Rodrigues Eduardo B, Meyer Carsten H, Grumann Astor, Shiroma Helio, Aguni Jonathan S, Farah Michel E
Retina Department, Hospital Regional São Jose, Centro Oftalmológico, Florianópolis, Brazil.
Am J Ophthalmol. 2007 Jun;143(6):1035-7. doi: 10.1016/j.ajo.2007.01.035.
To investigate the efficacy of tunneled scleral incision compared with standard straight scleral incision to prevent vitreal reflux after intravitreal (IVT) injection.
Prospective comparative controlled nonrandomized clinical study.
Eighty-eight eyes undergoing IVT-injection were allocated into four groups to compare the vitreal reflux after injection of 0.1 ml of triamcinolone acetonide (TA) and Avastin using a tunneled vs straight injection technique. The amount of intraoperative drug reflux was estimated by measuring the width of the subconjunctival bleb.

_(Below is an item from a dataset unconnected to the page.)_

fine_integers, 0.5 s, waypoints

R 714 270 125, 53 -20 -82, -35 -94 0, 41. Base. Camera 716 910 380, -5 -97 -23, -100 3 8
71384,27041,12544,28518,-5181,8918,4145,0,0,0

The mean measured reflux of volume was statistically less with the tunneled scleral incision (1.13 mm standard deviation [SD] +/- 1.16 for TA; 1.13 mm SD +/- 1.39 for Avastin) than in eyes undergoing the straight scleral injection (3.00 mm SD +/- 1.77 for TA; 3.18 mm SD +/- 1.68 for Avastin) for both Avastin and TA IVT-injections groups (P < .001).
The tunneled scleral incision promotes statistically significant less vitreal reflux for IVT drug injection.

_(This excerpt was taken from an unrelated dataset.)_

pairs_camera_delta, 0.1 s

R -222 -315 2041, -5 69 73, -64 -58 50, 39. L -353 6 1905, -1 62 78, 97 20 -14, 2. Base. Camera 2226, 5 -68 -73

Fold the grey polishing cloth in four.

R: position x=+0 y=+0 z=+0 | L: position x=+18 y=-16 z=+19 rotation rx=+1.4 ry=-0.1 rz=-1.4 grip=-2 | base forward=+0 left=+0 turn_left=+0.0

研究隧道式巩膜切口与标准直巩膜切口相比,在玻璃体内(IVT)注射后预防玻璃体反流的效果。
前瞻性对比对照非随机临床研究。
88只接受IVT注射的眼睛被分为四组,采用隧道式与直入式注射技术,比较注射0.1毫升曲安奈德(TA)和阿瓦斯汀后玻璃体反流情况。通过测量结膜下气泡宽度评估术中药物反流量。
对于TA和阿瓦斯汀IVT注射组,隧道式巩膜切口组平均测量的反流体积在统计学上低于直巩膜注射组(TA组为1.13毫米标准差[SD]±1.16;阿瓦斯汀组为1.13毫米SD±1.39)(直巩膜注射组TA为3.00毫米SD±1.77;阿瓦斯汀为3.18毫米SD±1.68)(P <.001)。
对于IVT药物注射,隧道式巩膜切口在统计学上能显著减少玻璃体反流。